Sobre as perspectivas para o futuro, o engenheiro refere que, por um lado, se está em permanente investigação e desenvolvimento de tecnologias que possam dar apoio a esta área. Por outro lado, como a procura tem aumentado nos últimos anos, pretende-se continuar a ser sempre competitivo para responder a concursos públicos para a expansão do sistema. Também se quer fazer um investimento no mercado internacional. E, já agora, daqui a 40 anos? “Daqui a 40 anos os incêndios não deixarão de ser um problema, devido ao aquecimento global, mas gostaria de imaginar que deixariam de ser um problema com a dimensão actual que têm na sociedade. Ou seja, as tecnologias permitiriam minimizar o impacto desse risco que continuará a crescer”, reflecte Luís Silva.

Aperfeiçoar a vigilância epidemiológica

Melhorar as ferramentas actuais de vigilância epidemiológica através da integração de diferentes fontes de dados. Este é o grande objectivo do projecto europeu Mood, que é coordenado pelo Centro de Cooperação Internacional de Investigação Agronómica para o Desenvolvimento, em França. O Inesc ID integra este projecto que teve quase 14 milhões de euros do programa de financiamento europeu Horizonte 2020.

Este trabalho na área da epidemiologia terá o recurso de técnicas de ciências dos dados e de análises a grandes volumes de informação – que pode estar relacionada com a distribuição da população, mobilidade ou outros factores que ajudem a modelar a forma como se propagam doenças infecciosas. Essa recolha dessa informação pode até ser feita nas redes sociais ou nos media.

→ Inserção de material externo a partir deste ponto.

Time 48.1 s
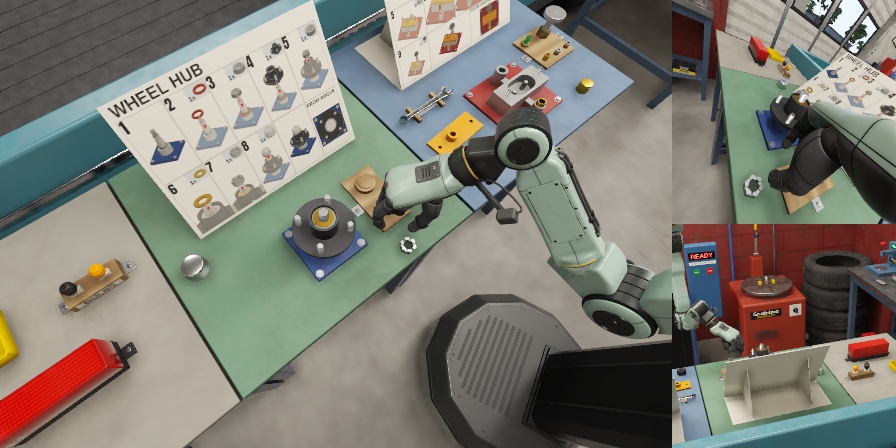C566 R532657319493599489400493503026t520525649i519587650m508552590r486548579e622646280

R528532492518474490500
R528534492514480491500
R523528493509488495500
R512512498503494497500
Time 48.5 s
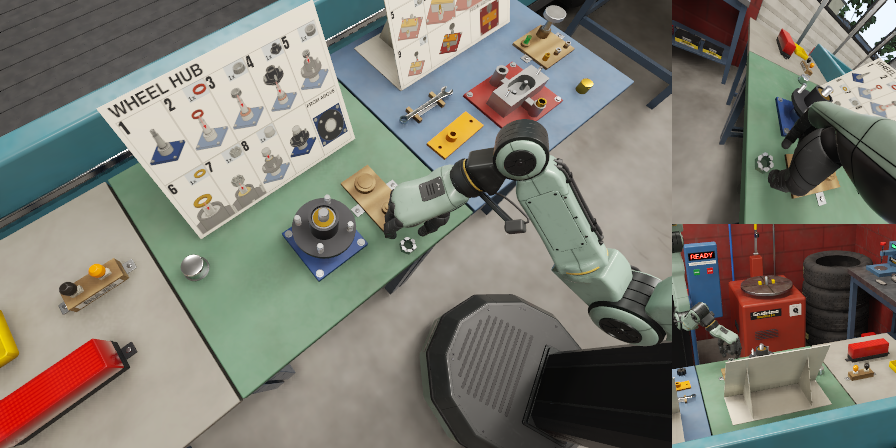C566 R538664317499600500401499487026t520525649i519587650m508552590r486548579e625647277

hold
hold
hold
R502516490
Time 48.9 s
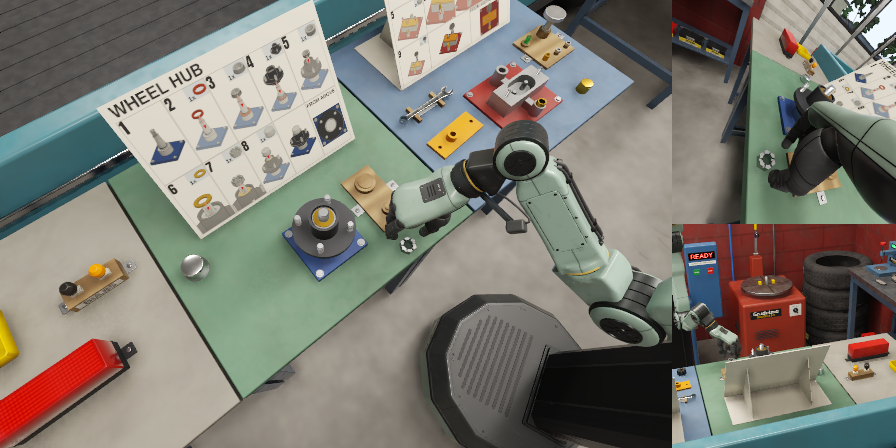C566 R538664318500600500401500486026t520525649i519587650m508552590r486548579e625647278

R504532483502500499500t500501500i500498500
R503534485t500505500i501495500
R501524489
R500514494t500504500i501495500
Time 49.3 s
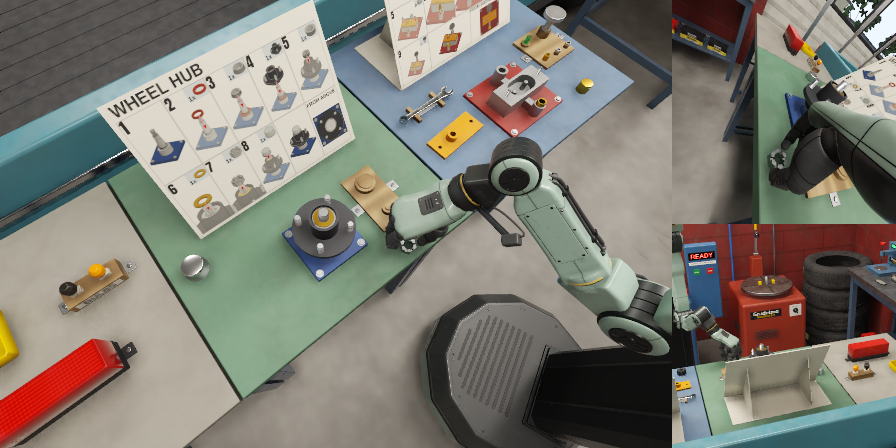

O projecto arrancou em Janeiro e tem a duração de quatro anos. Devido ao surgimento da actual pandemia, certas actividades foram redireccionadas e a covid-19 foi integrada no Mood, como a recolha de dados ligados à mobilidade das pessoas. Bruno Martins, investigador Inesc ID e coordenador do projecto em Portugal, refere que os avanços técnicos serão integrados em várias ferramentas de vigilância epidemiológica já em funcionamento através diferentes entidades, como o Centro Europeu de Prevenção e Controlo das Doenças (ECDC), e que não se deverá criar um sistema de vigilância completamente novo. “A visão é mais de melhorar as ferramentas existentes e não tanto contribuir para mais uma nova ferramenta de vigilância epidemiológica.”

Bruno Martins diz que é praticamente impossível prever o que vai acontecer nos próximos 40 anos. Mas há algo que consegue perspectivar para os próximos anos: “Imagino que muitas das técnicas que estão a ser desenvolvidas neste projecto terão continuidade e terão aplicações noutras áreas relacionadas com o que é o core da actividade do Inesc.”